A March 4, 2010 article in The Northern Iowan (the UNI student paper) suggests that Ritalin and Adderall abuse is not uncommon on Iowa campuses. Yet the Governor’s advisory council report does not even mention these drugs. Arrest records for abuse of the prescription speed are virtually non-existent. Are jail time, domestic abuse, rotten teeth and the other side-effects of illicit speed reserved for blue-collar abusers?

The distribution of legal amphetamines as diet drugs and alertness enhancers stopped in 1970, but researchers found a place for them–treating “hyperactivity” in children. “Attention Deficit Hyperactivity Disorder” (ADHD) sufferers are commonly prescribed the same basic compounds that were long ago issued to Hitler’s Ubermensch as they fought their way across the frozen Russian countryside.

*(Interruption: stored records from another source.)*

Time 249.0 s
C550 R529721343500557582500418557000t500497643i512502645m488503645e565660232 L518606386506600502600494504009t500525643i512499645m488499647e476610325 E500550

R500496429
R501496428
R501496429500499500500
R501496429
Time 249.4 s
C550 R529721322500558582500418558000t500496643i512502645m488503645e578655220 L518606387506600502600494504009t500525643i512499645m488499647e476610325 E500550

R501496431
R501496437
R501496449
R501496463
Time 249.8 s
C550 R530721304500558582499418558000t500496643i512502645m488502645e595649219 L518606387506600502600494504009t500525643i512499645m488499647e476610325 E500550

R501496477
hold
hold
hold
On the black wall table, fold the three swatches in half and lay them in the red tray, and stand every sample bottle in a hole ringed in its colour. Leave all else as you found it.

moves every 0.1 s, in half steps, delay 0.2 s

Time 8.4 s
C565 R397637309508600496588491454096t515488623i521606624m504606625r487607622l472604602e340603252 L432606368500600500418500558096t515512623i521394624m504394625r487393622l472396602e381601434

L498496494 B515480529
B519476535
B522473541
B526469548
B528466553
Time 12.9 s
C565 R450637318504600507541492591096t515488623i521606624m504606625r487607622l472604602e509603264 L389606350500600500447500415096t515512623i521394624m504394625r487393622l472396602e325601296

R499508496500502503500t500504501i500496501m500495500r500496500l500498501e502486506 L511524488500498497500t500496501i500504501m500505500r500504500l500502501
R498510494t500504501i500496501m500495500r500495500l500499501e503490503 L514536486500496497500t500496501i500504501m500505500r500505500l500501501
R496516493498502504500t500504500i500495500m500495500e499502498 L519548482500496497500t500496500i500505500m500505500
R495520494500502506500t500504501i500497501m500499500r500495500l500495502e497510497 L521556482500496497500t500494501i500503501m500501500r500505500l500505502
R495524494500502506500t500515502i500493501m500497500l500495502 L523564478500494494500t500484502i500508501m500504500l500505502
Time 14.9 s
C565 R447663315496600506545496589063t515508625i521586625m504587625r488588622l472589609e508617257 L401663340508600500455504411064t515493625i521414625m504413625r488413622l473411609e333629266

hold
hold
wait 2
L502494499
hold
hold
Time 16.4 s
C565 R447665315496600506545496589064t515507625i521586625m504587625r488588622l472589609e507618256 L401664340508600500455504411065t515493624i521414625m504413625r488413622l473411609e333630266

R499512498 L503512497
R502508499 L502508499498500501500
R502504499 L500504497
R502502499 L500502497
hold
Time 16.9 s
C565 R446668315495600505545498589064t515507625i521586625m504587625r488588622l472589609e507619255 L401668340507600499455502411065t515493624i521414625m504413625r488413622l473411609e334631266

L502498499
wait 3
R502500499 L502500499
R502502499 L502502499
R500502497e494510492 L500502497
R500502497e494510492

The omnipresence of high-quality pharmaceutical speed (among young people whose parents can afford health insurance) makes it easily obtainable by college students, with the highest percentage of abuse among fraternity and sorority house residents (according to the previously cited UM study.)

It appears that Americans’ appetite for stimulants is boundless. Aside from the more potent legal and illegal stimulants, the sale of energy drinks is increasing at a rate of nearly 50% per year over the last five years. Gourmet coffee shops serve a more expensive and upscale assortment of caffeine and sugar. Workers in an increasingly tenuous job market are feeling the pressure to perform and the market offers a stimulant for every budget and social class.

Near the end of Speed Speed Speedfreak, Mick Farren points out that “Drug panics would appear to be subject to a kind of natural entropy and will fade away of their own accord,” whether or not the War on Drugs continues.

Regardless of the hype, drug abuse is a problem for a small minority of Americans, although as many as 80% of prison inmates are serving time for drug-related charges. With the privatization of the prison industrial complex and the introduction of the profit motive into the process of incarceration, that trend is likely to continue. Jails and rehab programs will remain full because, regardless of the risk of a stiff sentence, the evidence shows that humans occupying all strata of society will continue to have the need for speed.